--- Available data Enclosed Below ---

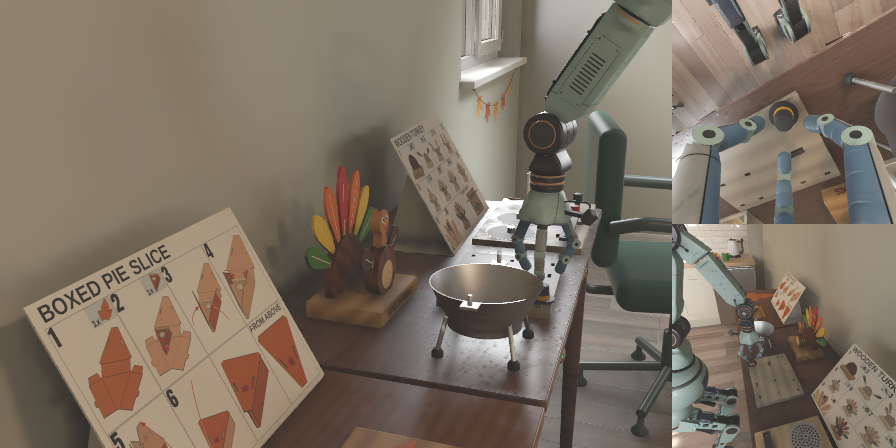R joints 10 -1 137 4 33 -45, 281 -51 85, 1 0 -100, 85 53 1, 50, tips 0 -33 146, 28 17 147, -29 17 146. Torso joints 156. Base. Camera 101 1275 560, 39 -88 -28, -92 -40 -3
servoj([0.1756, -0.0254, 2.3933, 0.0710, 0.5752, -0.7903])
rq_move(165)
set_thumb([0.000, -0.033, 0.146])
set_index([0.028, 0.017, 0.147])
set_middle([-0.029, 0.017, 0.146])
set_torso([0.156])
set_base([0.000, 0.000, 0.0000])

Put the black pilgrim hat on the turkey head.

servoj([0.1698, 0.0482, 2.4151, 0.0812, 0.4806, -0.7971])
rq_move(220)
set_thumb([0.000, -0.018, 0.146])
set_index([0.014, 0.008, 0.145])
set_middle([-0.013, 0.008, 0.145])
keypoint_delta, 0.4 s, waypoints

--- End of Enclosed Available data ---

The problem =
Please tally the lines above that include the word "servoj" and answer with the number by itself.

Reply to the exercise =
2